As the film presses on, markers and memories of tragedy and death seem to spring up and surround the two leads, both of whom push dauntlessly ahead from day to day. With a less magical, more realist (if grandly so) tone and a more harried pace about it than Almodóvar and Cruz’s 2006 collaboration Volver, Parallel Mothers never gives up its address to Spanish history and politics alongside its inquiries into more intimate forms of loss. As with Janis’s both personal and political history of familial tragedy, the pains inflicted in one’s experience span arenas of life; the names of those the dead who’ve passed seem to have carved their names into the walls of each onscreen woman’s world. Yet Almodóvar makes little space for either’s grieving, counting on these personal and historical specters to come home to roost by the story’s end — as, at 72, he’s surely accustomed to them doing on their own.
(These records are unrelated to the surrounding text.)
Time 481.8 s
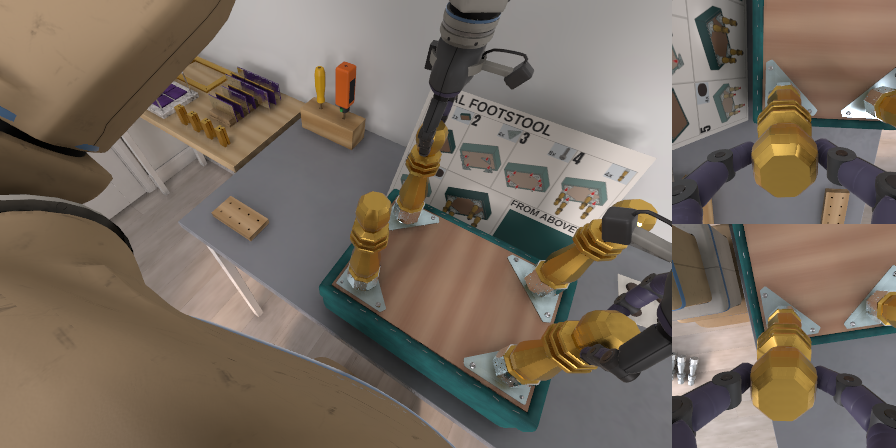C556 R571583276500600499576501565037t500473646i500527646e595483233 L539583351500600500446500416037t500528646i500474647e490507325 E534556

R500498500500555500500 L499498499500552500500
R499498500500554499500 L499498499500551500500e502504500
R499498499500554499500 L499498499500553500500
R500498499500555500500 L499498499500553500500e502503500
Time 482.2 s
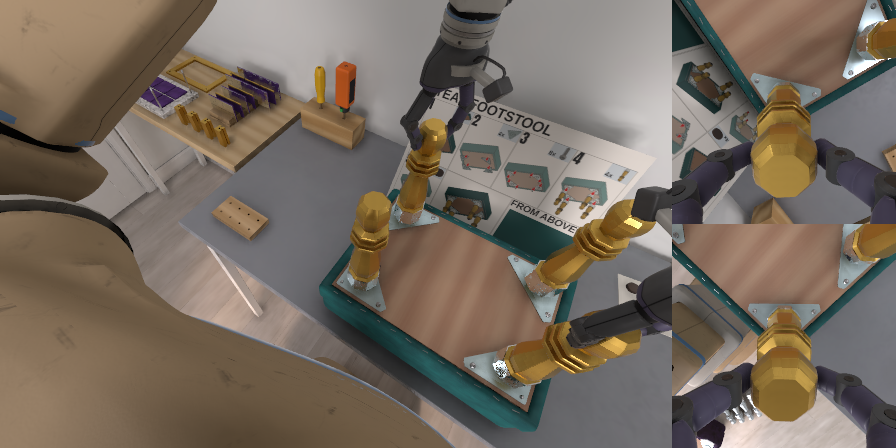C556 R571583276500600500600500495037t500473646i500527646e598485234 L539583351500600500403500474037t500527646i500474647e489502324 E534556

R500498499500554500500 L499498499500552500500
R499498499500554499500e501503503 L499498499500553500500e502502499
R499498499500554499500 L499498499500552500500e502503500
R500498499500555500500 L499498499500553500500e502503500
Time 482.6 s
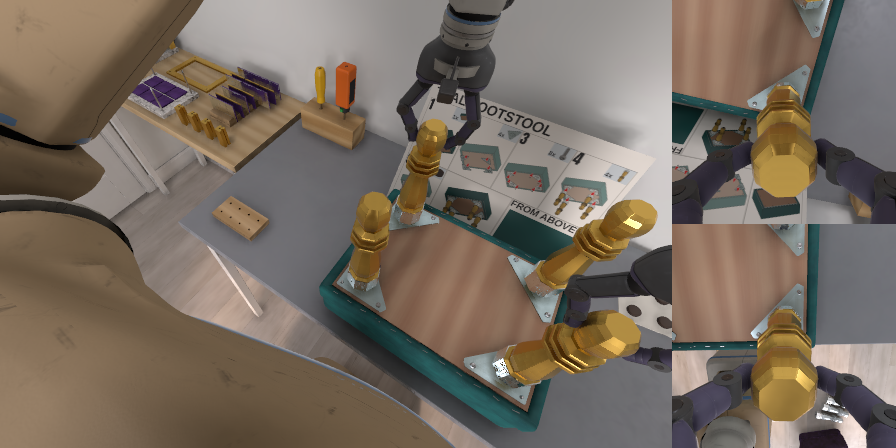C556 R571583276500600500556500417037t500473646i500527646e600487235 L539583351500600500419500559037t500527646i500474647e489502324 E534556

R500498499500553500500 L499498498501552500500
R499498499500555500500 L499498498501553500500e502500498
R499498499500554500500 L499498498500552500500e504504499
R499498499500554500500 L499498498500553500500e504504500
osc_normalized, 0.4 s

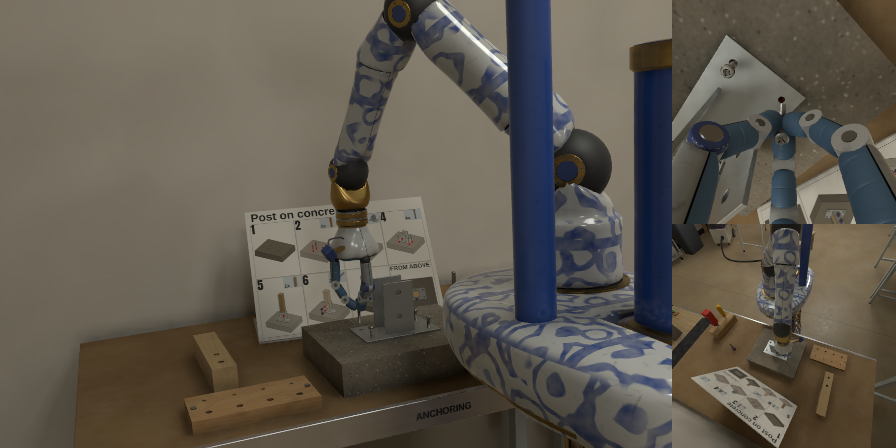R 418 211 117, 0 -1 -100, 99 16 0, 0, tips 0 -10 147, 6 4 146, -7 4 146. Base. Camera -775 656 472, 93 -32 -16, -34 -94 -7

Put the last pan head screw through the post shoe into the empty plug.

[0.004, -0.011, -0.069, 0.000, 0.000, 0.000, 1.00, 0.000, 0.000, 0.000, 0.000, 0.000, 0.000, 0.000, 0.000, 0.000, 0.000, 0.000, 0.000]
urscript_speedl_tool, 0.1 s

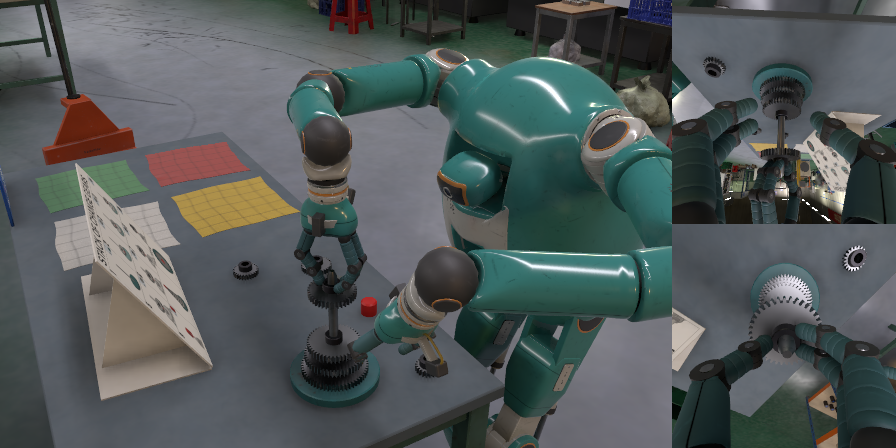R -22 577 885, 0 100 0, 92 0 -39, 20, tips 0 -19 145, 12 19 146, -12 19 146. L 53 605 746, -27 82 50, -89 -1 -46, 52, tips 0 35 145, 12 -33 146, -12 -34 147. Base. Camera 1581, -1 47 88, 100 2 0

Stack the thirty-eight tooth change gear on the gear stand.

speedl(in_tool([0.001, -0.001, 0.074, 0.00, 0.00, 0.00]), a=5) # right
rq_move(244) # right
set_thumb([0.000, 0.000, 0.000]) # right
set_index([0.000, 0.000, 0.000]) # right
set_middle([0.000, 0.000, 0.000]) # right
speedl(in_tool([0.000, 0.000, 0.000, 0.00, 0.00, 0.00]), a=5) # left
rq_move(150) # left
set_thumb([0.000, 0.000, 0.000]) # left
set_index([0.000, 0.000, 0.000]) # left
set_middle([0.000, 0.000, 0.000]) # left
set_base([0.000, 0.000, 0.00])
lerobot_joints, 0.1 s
In this and many other manners, Parallel Mothers is as assured as it is unfussy, driven by some propulsive, fast-moving energy that barely leaves space to breathe and take in its implications about history or life. This hurried quality will likely be for many a barrier to taking in the film’s full depths, given the ease with which anyone can drink in its abundant surface pleasures. But for those who wish to dive a little deeper, there’s a more considered and circumspect vision at work here, particularly through how it suggests a sense of emotional continuity across different parts of history and life. Beneath the sparkling pyrotechnics of its largely harmonious, occasionally dueling madonnas and romantic turmoil, there’s space (however brief) for fine-tuned observation and reflection on its characters’ making their way through life’s swiftly moving waters. If Parallel seems not to pause and reflect often enough, it mirrors in this the ways in which we so often never get to — while pressing a case for doing so all the same.